Ellie talking about her father who would lock her in a psychiatric ward if he found her breat to breast with another woman

Processing the realities of her father’s gayness is just one of the things Ichiko has to wrestle with in this twelve chapter, single volume story. Eighteen years old, Ichiko is in her first relationship with Ellie Jyojima, three years older than her, a college student studying law. Unlike Ichiko, Ellie has been in several relationships before, both with men — before she realised she was lesbian — and women. Ellie is less fortunate than Ichiko, coming from a traditional family with a father who finds homosexuality “a mental illness”. The realities of having to deal with homophobia and the need for people to stay in the closet to their family, friends or work is a red thread through the story. It’s not just Ellie having to deal with hiding her queerness from her father or when running across a male ex-lover by accident, but also the more mundane realisation that people would see them as just friends when going out together.

Take-chan feels trapped being seen as a straight man and longs to come out

Or, the other side of the coin, people gossiping in college about Ichiko and Take-chan, a gay male friend, as obviously going out because they spent time together. He feels frustrated, trapped at being made to play the role of a straight man, but also doesn’t feel courageous enough to make that step out of the closet. Having overheard how people talk about gay men, he’s in no hurry to leave its safety and who can blame him. Instead he shares his frustrations and concerns with Ichiko, who does the same with him as well as her girlfriend. I like their friendship, that sort of outsider allyship that is quite common among queer people, sharing the same sort of experiences living in a heteronormative society. In general it’s good to see more queer people inhabiting this story than just Ichiko and Ellie. Take-chan, his boyfriend, as well as Ichiko’s father’s boyfriend, the old girlfriend of her mother Ichiko runs into, now in a new relationship, even a bald headed girl Ichiko has a short crush on in a later chapter, all drift and out of the story as required, all adding to the verisimilitude of it. This not some fantasy world where everybody is queer, nor the sort of story where only the protagonist and their love interest is.

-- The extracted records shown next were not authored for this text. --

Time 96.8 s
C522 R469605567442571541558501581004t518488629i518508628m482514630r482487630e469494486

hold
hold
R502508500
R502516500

Take-chan feels trapped being seen as a straight man and longs to come out

What also adds to the realism of Love My Life is that Ichiko and Ellie have a healthy sex life. It’s established from the start that they fuck and they like it, that part of their attraction to each other is physical and neither is embarrassed about this. It’s a refreshingly adult take that never felt exploitative or done for the sake of fan service. It’s refreshing when so many yuri manga are about high school romances where hand holding is the worst the characters get up to.

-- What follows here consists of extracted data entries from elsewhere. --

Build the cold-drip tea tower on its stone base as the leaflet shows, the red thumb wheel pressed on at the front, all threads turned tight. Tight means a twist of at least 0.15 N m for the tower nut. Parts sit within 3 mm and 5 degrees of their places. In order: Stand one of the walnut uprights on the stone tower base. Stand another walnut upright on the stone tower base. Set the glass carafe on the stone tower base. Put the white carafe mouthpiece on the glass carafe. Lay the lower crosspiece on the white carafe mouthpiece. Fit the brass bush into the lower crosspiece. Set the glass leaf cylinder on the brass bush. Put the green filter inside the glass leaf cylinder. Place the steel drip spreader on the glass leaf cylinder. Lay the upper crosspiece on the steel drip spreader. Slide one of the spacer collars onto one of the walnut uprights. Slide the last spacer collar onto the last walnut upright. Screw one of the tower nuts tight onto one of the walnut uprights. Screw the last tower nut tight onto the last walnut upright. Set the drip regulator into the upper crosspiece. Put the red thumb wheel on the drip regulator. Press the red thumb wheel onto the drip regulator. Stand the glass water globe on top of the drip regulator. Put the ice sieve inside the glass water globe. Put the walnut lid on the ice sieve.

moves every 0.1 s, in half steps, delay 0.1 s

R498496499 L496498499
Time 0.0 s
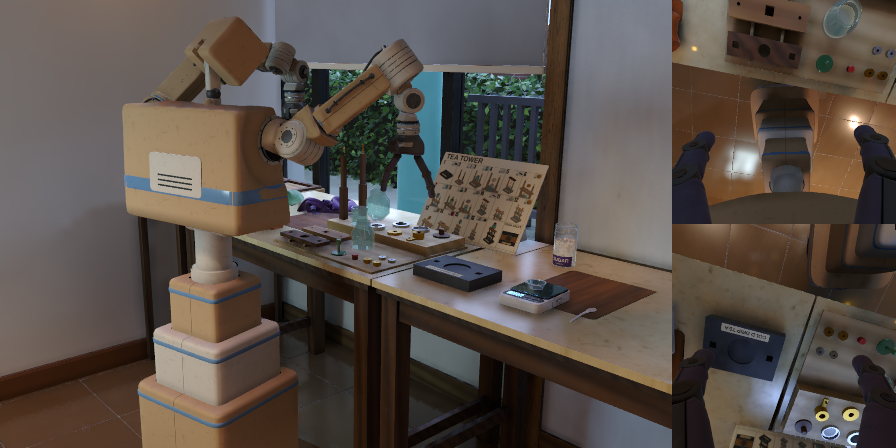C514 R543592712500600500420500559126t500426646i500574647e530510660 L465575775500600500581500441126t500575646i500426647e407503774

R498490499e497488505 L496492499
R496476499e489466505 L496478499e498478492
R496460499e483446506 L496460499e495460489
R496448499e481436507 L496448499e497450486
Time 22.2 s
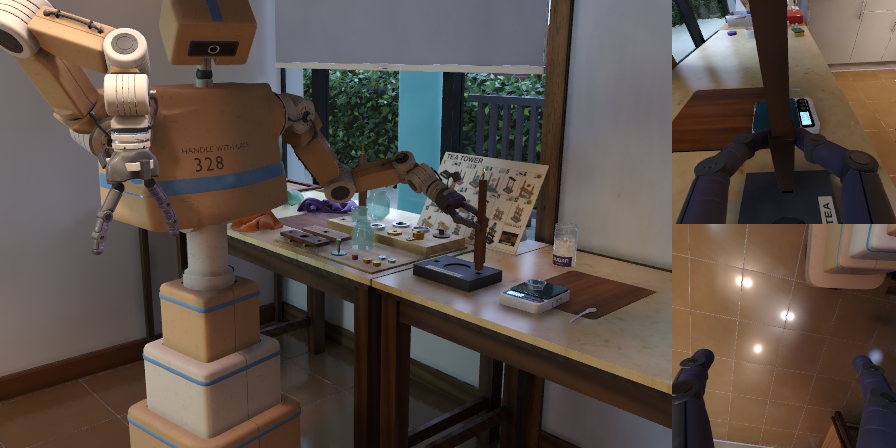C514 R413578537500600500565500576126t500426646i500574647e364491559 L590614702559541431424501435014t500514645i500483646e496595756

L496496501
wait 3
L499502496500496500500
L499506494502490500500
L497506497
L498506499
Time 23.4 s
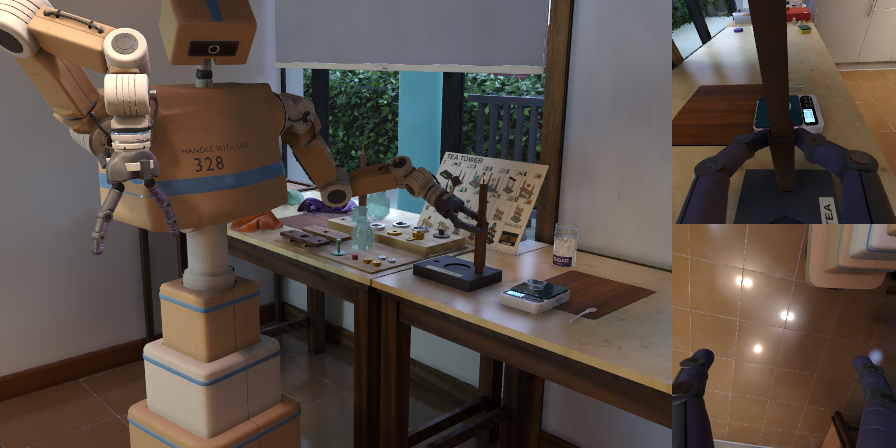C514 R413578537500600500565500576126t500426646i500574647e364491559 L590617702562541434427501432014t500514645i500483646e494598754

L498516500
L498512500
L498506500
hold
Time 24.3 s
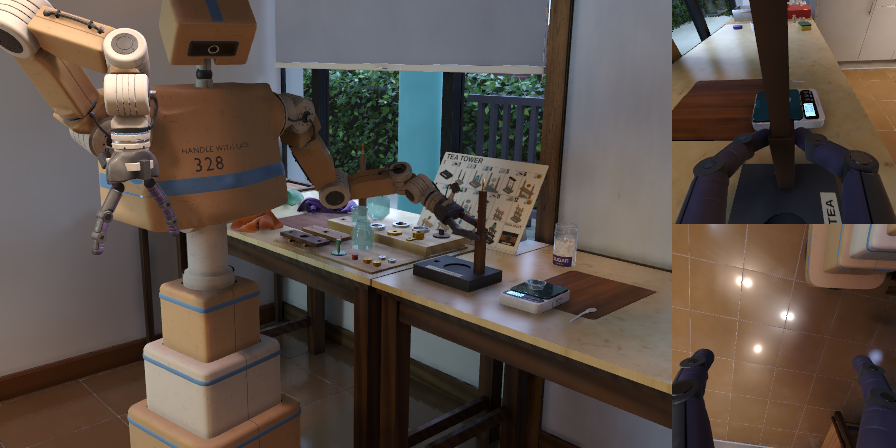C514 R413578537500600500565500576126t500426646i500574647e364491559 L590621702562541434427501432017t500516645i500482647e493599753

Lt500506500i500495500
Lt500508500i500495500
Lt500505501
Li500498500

Caption: can you feel my hands and my warmth? as Ellie goes down on Ichiko

This is a very dialogue heavy manga as you may have figured out, but Yamaji Ebine’s art should not go unmentioned. With such a personal story it’s unsurprising that most of the art’s focus is on the characters, rather than the world they inhibit. Backgrounds are often left out when unnecessary, only when it’s necessary to establish a location do we get establishing shots, more functional than artistic. There aren’t the exaggerated emotions, few if any of the comedy deformations you might expect from a manga. Yamaji Ebine has a knack of nailing a character’s look with just a few lines: of course the driven, law student Ellie would have an almost Patrick Nagel-esque, sharp hairstyle. Of course the more sheltered and naive Ichiko looks a bit more fluffy in both hair and body.

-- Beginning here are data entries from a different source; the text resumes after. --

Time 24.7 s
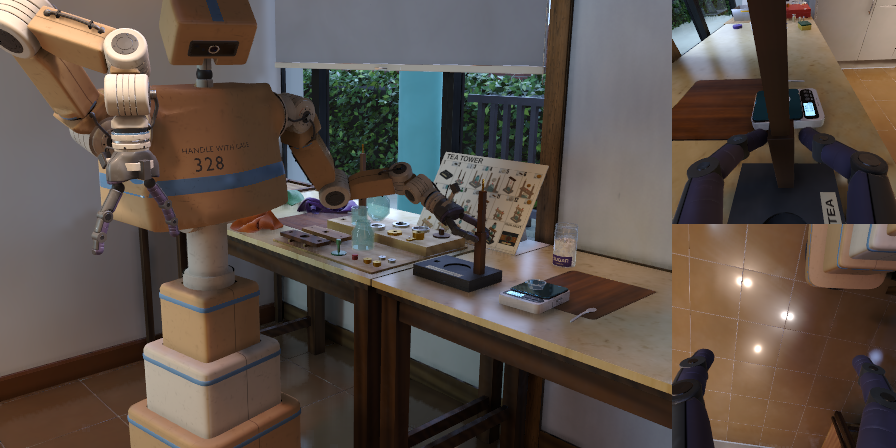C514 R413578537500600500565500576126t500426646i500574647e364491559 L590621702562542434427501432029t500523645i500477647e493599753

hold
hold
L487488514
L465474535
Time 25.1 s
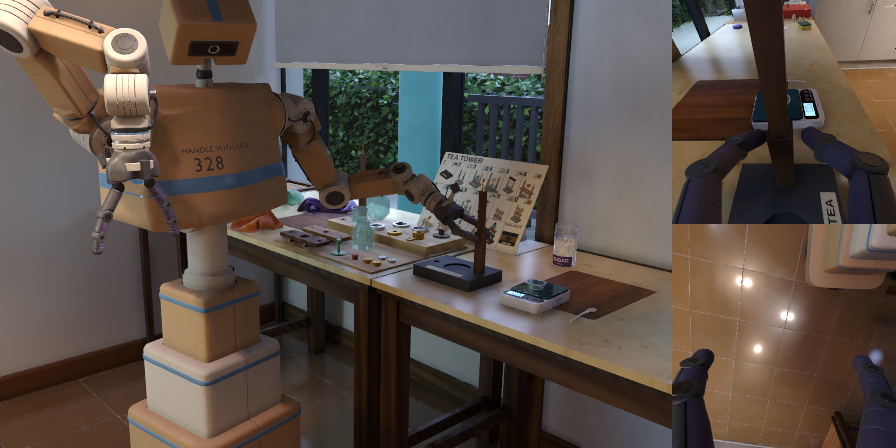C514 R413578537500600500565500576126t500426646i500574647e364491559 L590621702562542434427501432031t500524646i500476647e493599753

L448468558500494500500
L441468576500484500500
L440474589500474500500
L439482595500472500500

Love My Life was serialised in Feel Young, a monthly magazine aimed at young women, in 2000 and 2001 before being released as a single volume manga. According to the afterword, Yamaji Ebine “this is where I began my career”. Although she had debuted several years before, she had stopped creating manga until Ichiko popped fully formed from her mind while reading a book by a female American writer. As far as I’m aware it has never been officially translated in English. Currently the only way to read it in English is through Mangadex. I hope somebody (Seven Seas?) does pick it up at some point; this is too good to languish in obscurity overseas.